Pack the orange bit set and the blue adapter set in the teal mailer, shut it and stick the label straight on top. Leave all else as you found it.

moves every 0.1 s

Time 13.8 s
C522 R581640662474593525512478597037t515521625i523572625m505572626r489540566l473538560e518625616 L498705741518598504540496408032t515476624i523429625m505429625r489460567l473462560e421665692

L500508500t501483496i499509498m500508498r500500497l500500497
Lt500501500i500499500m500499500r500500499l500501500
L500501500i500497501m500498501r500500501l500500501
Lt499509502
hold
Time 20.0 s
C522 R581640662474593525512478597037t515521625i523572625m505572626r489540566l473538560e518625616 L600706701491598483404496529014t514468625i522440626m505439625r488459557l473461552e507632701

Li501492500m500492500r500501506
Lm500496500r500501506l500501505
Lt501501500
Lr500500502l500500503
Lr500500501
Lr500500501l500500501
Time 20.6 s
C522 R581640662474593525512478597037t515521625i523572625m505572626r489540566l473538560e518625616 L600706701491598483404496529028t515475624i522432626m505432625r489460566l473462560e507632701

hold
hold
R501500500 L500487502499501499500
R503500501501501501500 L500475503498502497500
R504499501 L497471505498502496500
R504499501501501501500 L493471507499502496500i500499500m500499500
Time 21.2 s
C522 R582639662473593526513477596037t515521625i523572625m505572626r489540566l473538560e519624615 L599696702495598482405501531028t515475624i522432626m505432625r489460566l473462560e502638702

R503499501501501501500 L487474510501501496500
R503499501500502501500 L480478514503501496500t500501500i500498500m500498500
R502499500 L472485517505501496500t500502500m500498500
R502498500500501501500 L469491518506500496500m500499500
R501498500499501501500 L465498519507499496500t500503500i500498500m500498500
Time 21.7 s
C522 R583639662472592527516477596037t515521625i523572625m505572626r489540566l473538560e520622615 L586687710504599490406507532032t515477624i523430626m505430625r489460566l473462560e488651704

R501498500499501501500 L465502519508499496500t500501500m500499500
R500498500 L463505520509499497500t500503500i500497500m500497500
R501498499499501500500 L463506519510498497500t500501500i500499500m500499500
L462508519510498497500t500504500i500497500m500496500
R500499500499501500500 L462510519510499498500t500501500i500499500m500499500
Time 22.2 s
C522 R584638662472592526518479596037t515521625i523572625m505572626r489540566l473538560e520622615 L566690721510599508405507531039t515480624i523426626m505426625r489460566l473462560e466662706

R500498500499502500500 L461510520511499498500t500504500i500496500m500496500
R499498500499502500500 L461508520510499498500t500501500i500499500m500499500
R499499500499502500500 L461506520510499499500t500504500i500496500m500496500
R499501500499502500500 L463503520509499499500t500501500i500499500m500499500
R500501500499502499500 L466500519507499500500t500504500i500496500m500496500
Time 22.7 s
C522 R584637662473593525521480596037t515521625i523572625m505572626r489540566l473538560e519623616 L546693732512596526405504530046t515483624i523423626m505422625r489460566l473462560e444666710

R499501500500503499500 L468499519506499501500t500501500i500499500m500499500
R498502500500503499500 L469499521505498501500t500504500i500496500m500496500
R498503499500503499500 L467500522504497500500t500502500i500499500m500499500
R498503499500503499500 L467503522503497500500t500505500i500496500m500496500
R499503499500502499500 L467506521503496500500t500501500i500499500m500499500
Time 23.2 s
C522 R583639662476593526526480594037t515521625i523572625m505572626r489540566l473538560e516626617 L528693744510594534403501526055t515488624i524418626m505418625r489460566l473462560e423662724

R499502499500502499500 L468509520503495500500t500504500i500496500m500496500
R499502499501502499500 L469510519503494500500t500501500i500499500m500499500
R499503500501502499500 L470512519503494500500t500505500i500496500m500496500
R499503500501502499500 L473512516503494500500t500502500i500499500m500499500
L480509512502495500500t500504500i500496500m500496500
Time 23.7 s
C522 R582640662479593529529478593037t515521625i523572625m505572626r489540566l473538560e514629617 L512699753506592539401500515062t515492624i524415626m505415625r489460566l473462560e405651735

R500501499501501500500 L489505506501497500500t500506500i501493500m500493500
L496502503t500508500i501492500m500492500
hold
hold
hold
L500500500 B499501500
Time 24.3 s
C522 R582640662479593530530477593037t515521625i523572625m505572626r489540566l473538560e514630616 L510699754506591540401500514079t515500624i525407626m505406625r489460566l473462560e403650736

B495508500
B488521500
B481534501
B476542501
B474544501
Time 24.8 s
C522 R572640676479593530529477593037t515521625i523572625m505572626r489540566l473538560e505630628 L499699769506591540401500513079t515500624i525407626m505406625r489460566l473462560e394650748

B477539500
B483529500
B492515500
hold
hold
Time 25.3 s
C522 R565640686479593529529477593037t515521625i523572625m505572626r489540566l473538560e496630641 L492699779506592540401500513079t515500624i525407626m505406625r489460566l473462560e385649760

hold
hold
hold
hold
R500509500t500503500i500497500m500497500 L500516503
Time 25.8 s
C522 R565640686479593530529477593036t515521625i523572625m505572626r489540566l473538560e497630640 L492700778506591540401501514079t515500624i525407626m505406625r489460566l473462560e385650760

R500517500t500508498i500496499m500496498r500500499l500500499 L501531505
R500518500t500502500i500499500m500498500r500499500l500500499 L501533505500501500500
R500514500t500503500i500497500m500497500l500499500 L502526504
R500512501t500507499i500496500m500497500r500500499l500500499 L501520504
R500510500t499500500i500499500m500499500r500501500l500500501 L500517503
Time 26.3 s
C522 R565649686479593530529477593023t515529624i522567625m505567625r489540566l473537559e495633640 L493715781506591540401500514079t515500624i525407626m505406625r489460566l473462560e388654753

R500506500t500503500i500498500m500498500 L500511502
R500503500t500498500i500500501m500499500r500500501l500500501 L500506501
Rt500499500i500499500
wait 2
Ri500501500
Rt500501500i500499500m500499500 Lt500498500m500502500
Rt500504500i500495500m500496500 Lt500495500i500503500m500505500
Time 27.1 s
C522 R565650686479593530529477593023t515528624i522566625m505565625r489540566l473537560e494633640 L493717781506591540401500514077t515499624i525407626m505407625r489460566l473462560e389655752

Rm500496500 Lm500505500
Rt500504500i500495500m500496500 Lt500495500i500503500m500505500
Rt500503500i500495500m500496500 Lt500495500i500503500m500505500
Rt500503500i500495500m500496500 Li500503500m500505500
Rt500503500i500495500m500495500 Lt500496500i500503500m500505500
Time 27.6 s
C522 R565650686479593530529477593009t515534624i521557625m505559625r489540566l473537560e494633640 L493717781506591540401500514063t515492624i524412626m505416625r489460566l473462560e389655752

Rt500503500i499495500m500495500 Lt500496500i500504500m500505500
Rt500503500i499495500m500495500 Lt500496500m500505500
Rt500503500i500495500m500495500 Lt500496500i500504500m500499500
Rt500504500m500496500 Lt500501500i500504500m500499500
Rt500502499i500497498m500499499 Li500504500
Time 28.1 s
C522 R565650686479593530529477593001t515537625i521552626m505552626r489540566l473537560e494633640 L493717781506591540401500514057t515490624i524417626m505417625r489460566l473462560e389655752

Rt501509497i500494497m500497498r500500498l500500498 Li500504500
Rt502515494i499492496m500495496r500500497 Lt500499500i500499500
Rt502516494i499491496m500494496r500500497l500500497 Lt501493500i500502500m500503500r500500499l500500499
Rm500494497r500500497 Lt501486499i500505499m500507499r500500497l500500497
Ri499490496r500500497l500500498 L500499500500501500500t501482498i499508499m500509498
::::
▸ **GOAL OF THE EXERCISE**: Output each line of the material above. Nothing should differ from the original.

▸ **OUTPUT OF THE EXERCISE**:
Pack the orange bit set and the blue adapter set in the teal mailer, shut it and stick the label straight on top. Leave all else as you found it.

moves every 0.1 s

Time 13.8 s
C522 R581640662474593525512478597037t515521625i523572625m505572626r489540566l473538560e518625616 L498705741518598504540496408032t515476624i523429625m505429625r489460567l473462560e421665692

L500508500t501483496i499509498m500508498r500500497l500500497
Lt500501500i500499500m500499500r500500499l500501500
L500501500i500497501m500498501r500500501l500500501
Lt499509502
hold
Time 20.0 s
C522 R581640662474593525512478597037t515521625i523572625m505572626r489540566l473538560e518625616 L600706701491598483404496529014t514468625i522440626m505439625r488459557l473461552e507632701

Li501492500m500492500r500501506
Lm500496500r500501506l500501505
Lt501501500
Lr500500502l500500503
Lr500500501
Lr500500501l500500501
Time 20.6 s
C522 R581640662474593525512478597037t515521625i523572625m505572626r489540566l473538560e518625616 L600706701491598483404496529028t515475624i522432626m505432625r489460566l473462560e507632701

hold
hold
R501500500 L500487502499501499500
R503500501501501501500 L500475503498502497500
R504499501 L497471505498502496500
R504499501501501501500 L493471507499502496500i500499500m500499500
Time 21.2 s
C522 R582639662473593526513477596037t515521625i523572625m505572626r489540566l473538560e519624615 L599696702495598482405501531028t515475624i522432626m505432625r489460566l473462560e502638702

R503499501501501501500 L487474510501501496500
R503499501500502501500 L480478514503501496500t500501500i500498500m500498500
R502499500 L472485517505501496500t500502500m500498500
R502498500500501501500 L469491518506500496500m500499500
R501498500499501501500 L465498519507499496500t500503500i500498500m500498500
Time 21.7 s
C522 R583639662472592527516477596037t515521625i523572625m505572626r489540566l473538560e520622615 L586687710504599490406507532032t515477624i523430626m505430625r489460566l473462560e488651704

R501498500499501501500 L465502519508499496500t500501500m500499500
R500498500 L463505520509499497500t500503500i500497500m500497500
R501498499499501500500 L463506519510498497500t500501500i500499500m500499500
L462508519510498497500t500504500i500497500m500496500
R500499500499501500500 L462510519510499498500t500501500i500499500m500499500
Time 22.2 s
C522 R584638662472592526518479596037t515521625i523572625m505572626r489540566l473538560e520622615 L566690721510599508405507531039t515480624i523426626m505426625r489460566l473462560e466662706

R500498500499502500500 L461510520511499498500t500504500i500496500m500496500
R499498500499502500500 L461508520510499498500t500501500i500499500m500499500
R499499500499502500500 L461506520510499499500t500504500i500496500m500496500
R499501500499502500500 L463503520509499499500t500501500i500499500m500499500
R500501500499502499500 L466500519507499500500t500504500i500496500m500496500
Time 22.7 s
C522 R584637662473593525521480596037t515521625i523572625m505572626r489540566l473538560e519623616 L546693732512596526405504530046t515483624i523423626m505422625r489460566l473462560e444666710

R499501500500503499500 L468499519506499501500t500501500i500499500m500499500
R498502500500503499500 L469499521505498501500t500504500i500496500m500496500
R498503499500503499500 L467500522504497500500t500502500i500499500m500499500
R498503499500503499500 L467503522503497500500t500505500i500496500m500496500
R499503499500502499500 L467506521503496500500t500501500i500499500m500499500
Time 23.2 s
C522 R583639662476593526526480594037t515521625i523572625m505572626r489540566l473538560e516626617 L528693744510594534403501526055t515488624i524418626m505418625r489460566l473462560e423662724

R499502499500502499500 L468509520503495500500t500504500i500496500m500496500
R499502499501502499500 L469510519503494500500t500501500i500499500m500499500
R499503500501502499500 L470512519503494500500t500505500i500496500m500496500
R499503500501502499500 L473512516503494500500t500502500i500499500m500499500
L480509512502495500500t500504500i500496500m500496500
Time 23.7 s
C522 R582640662479593529529478593037t515521625i523572625m505572626r489540566l473538560e514629617 L512699753506592539401500515062t515492624i524415626m505415625r489460566l473462560e405651735

R500501499501501500500 L489505506501497500500t500506500i501493500m500493500
L496502503t500508500i501492500m500492500
hold
hold
hold
L500500500 B499501500
Time 24.3 s
C522 R582640662479593530530477593037t515521625i523572625m505572626r489540566l473538560e514630616 L510699754506591540401500514079t515500624i525407626m505406625r489460566l473462560e403650736

B495508500
B488521500
B481534501
B476542501
B474544501
Time 24.8 s
C522 R572640676479593530529477593037t515521625i523572625m505572626r489540566l473538560e505630628 L499699769506591540401500513079t515500624i525407626m505406625r489460566l473462560e394650748

B477539500
B483529500
B492515500
hold
hold
Time 25.3 s
C522 R565640686479593529529477593037t515521625i523572625m505572626r489540566l473538560e496630641 L492699779506592540401500513079t515500624i525407626m505406625r489460566l473462560e385649760

hold
hold
hold
hold
R500509500t500503500i500497500m500497500 L500516503
Time 25.8 s
C522 R565640686479593530529477593036t515521625i523572625m505572626r489540566l473538560e497630640 L492700778506591540401501514079t515500624i525407626m505406625r489460566l473462560e385650760

R500517500t500508498i500496499m500496498r500500499l500500499 L501531505
R500518500t500502500i500499500m500498500r500499500l500500499 L501533505500501500500
R500514500t500503500i500497500m500497500l500499500 L502526504
R500512501t500507499i500496500m500497500r500500499l500500499 L501520504
R500510500t499500500i500499500m500499500r500501500l500500501 L500517503
Time 26.3 s
C522 R565649686479593530529477593023t515529624i522567625m505567625r489540566l473537559e495633640 L493715781506591540401500514079t515500624i525407626m505406625r489460566l473462560e388654753

R500506500t500503500i500498500m500498500 L500511502
R500503500t500498500i500500501m500499500r500500501l500500501 L500506501
Rt500499500i500499500
wait 2
Ri500501500
Rt500501500i500499500m500499500 Lt500498500m500502500
Rt500504500i500495500m500496500 Lt500495500i500503500m500505500
Time 27.1 s
C522 R565650686479593530529477593023t515528624i522566625m505565625r489540566l473537560e494633640 L493717781506591540401500514077t515499624i525407626m505407625r489460566l473462560e389655752

Rm500496500 Lm500505500
Rt500504500i500495500m500496500 Lt500495500i500503500m500505500
Rt500503500i500495500m500496500 Lt500495500i500503500m500505500
Rt500503500i500495500m500496500 Li500503500m500505500
Rt500503500i500495500m500495500 Lt500496500i500503500m500505500
Time 27.6 s
C522 R565650686479593530529477593009t515534624i521557625m505559625r489540566l473537560e494633640 L493717781506591540401500514063t515492624i524412626m505416625r489460566l473462560e389655752

Rt500503500i499495500m500495500 Lt500496500i500504500m500505500
Rt500503500i499495500m500495500 Lt500496500m500505500
Rt500503500i500495500m500495500 Lt500496500i500504500m500499500
Rt500504500m500496500 Lt500501500i500504500m500499500
Rt500502499i500497498m500499499 Li500504500
Time 28.1 s
C522 R565650686479593530529477593001t515537625i521552626m505552626r489540566l473537560e494633640 L493717781506591540401500514057t515490624i524417626m505417625r489460566l473462560e389655752

Rt501509497i500494497m500497498r500500498l500500498 Li500504500
Rt502515494i499492496m500495496r500500497 Lt500499500i500499500
Rt502516494i499491496m500494496r500500497l500500497 Lt501493500i500502500m500503500r500500499l500500499
Rm500494497r500500497 Lt501486499i500505499m500507499r500500497l500500497
Ri499490496r500500497l500500498 L500499500500501500500t501482498i499508499m500509498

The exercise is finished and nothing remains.